I spent a lot of time doing exactly this, when I was a kid. I wrote. I read. This morning, I looked - and questioned. See ... I'm reading Gretchen Rubin's Happiness Project (which I highly recommend), and she says that someone once shared a trick with her - a way to figure out the answer to, "what is your passion?" or, "how do you play?" or other similarly intended queries. What's your thing? One way to find the answer is to ask yourself what you liked to do when you were ten years old. (me: read. write. sew.) Another way to find the kind of pastime you, yourself, actually enjoy is to "do what you do." Don't look for motives or zing or "passion," but look instead at behavior. (me: read. write. sew. cook.) And then, be happy with that. Stop looking everywhere else for all the things you suppose you "should" enjoy, and just enjoy what you enjoy. Do what you do. Love what you love.


Well, I love books. A rather bemused visitor to our student housing apartment years ago got it right. He had been with us for, maybe, half an hour, when he commented, "You guys don't just love reading. You love books. You love the books themselves!" We do. I do. I love the way they feel and smell, and I love the way they sound when I turn the pages. I love propping them open, several at a time for reference while I'm doing a project, and I love stacking and restacking, shelving and reshelving, endlessly arranging them as the primary design element they have always been in our home. And I love the way they're made. Most of all, I love endpapers.

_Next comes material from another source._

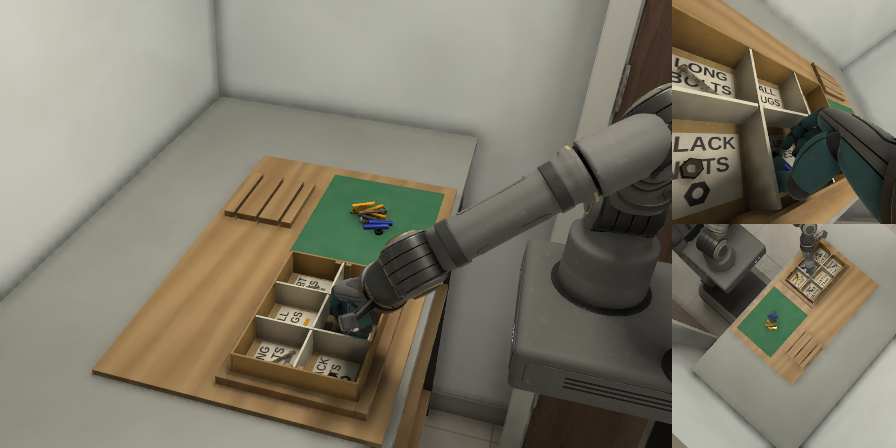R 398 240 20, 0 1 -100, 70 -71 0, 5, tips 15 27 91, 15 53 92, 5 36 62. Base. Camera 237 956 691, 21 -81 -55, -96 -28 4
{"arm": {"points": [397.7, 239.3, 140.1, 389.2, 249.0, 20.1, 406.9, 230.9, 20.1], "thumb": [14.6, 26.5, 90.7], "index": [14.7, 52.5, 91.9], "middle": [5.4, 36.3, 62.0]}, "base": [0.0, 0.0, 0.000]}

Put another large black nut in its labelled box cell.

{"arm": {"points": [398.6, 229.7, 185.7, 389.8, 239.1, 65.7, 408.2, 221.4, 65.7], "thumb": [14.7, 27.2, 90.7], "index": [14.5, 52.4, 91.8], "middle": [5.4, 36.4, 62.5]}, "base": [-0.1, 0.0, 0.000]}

Covers can be beautiful, and a gently mellowed cloth cover is the stuff of bookish-ness itself, but endpapers are camaraderie. Endpapers are the meeting place of friends, and the openness of free conversation. The stuff we already agree on, and understand together, and refer to without needing to belabor the point. (All of these images are linked to their sources. Go ahead - click on 'em.) Nothing. Nothing more wonderful than the map of the story, the touchpoints of the narrative - the uber-illustration - the meta-metaphor.

Of course, there are endpapers that are merely beautiful, and not metaphorical. These are the crystal goblets for water at the table and miniscule bits of clarity for the sherry or the port. These sorts of endpapers are more mood than map, and they have a bit of understated high class - the kind you know when you see it if you're the sort of person who sees such things. These are the endpapers that hearken to a day when a book was not in every house because it was not a think picked up from the display at a supermarket. Books, expensive, more rare, more precious, had endpapers like this in the olden days.


The Junior Instructor, Book 1, let you know about the wondrous possibilities by putting a traveling circus just inside its cover, and there's no wondering about boredom or long passages of incomprehensibly boring narrator's voice once you've peeped behind the cover of the book about Kit Carson.



But my favorite ones are maps. Diagrams of houses and grounds, or maps of where they were when they all went there, and how they all got back again.
This morning, while I was writing in the darkness before the sun made the black sky into the blue-gray of light on this November morning, I realized that I have begun to make endpapers of my own. Probably, if I can talk about it intelligibly, I will say a lot more about this - about the narrative (and Narratology) of a story (or a set of stories) about me (or the parts of me - or the people I know - or the ones who live with me and have not yet been written). But for now, I am in the fireglow warmth of the discovery of endpapers, materializing during the quick ballpoint scribble on a Wednesday morning.